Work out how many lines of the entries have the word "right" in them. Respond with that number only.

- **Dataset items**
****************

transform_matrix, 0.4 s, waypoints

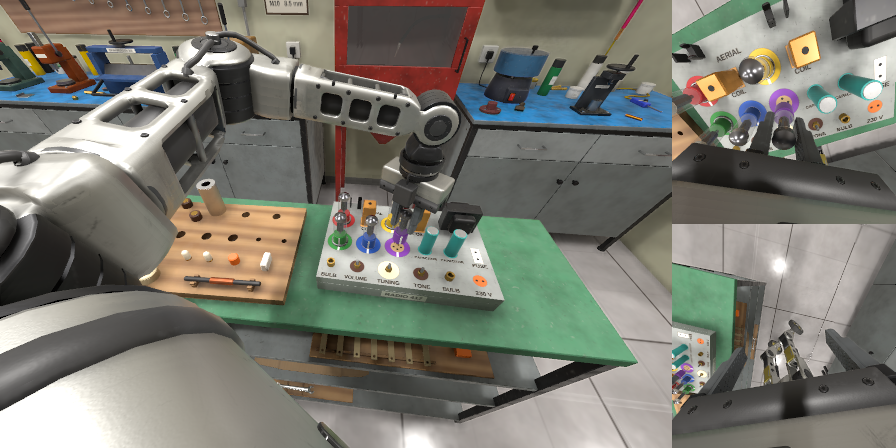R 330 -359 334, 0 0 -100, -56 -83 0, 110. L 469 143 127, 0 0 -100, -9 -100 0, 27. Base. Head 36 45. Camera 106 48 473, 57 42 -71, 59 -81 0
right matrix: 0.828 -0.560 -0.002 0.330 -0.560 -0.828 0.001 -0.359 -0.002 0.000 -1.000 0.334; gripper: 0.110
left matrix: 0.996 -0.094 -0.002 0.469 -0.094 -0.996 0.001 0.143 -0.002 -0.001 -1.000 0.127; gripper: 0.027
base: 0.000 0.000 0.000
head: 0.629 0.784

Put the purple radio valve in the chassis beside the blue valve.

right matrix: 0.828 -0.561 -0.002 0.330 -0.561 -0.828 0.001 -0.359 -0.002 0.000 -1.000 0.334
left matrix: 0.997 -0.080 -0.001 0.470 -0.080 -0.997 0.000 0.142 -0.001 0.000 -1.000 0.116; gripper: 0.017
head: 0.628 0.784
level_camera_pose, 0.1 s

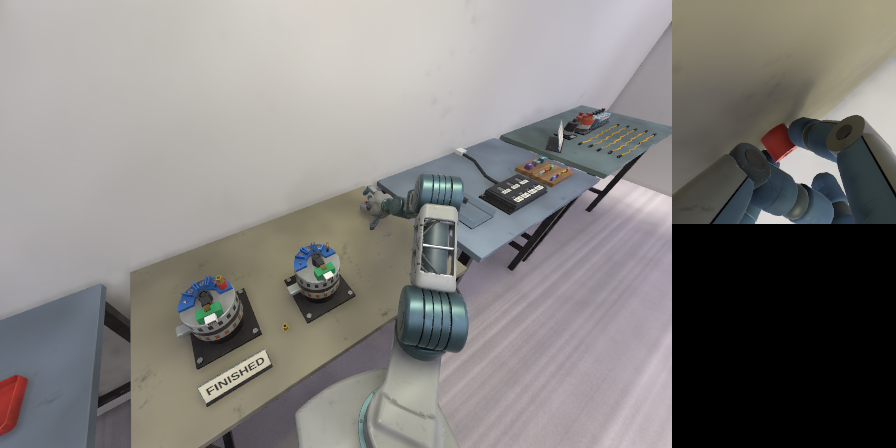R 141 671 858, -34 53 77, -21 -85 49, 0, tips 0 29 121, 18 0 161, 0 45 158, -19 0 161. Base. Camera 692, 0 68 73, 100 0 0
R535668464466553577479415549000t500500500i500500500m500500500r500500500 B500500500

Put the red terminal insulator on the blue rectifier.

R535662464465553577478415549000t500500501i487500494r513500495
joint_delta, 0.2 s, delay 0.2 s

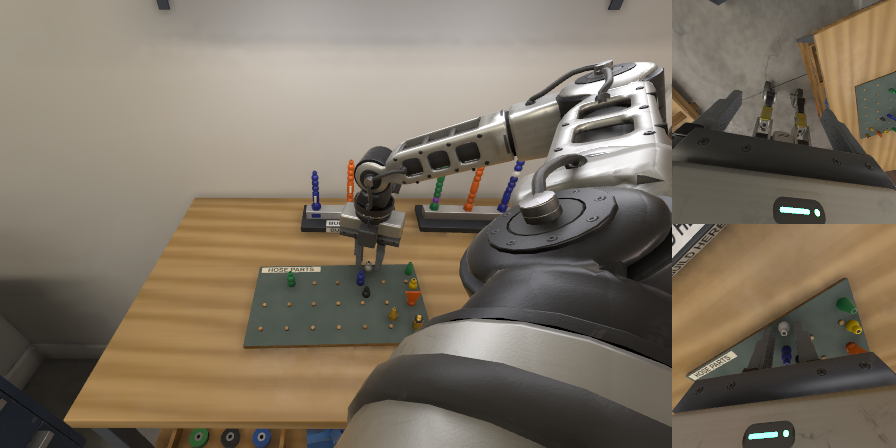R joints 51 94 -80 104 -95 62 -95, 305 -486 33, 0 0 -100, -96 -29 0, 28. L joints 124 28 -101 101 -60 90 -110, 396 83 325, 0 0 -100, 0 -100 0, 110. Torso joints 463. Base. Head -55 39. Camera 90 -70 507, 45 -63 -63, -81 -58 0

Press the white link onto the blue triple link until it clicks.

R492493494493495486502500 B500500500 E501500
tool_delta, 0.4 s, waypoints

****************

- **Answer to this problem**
2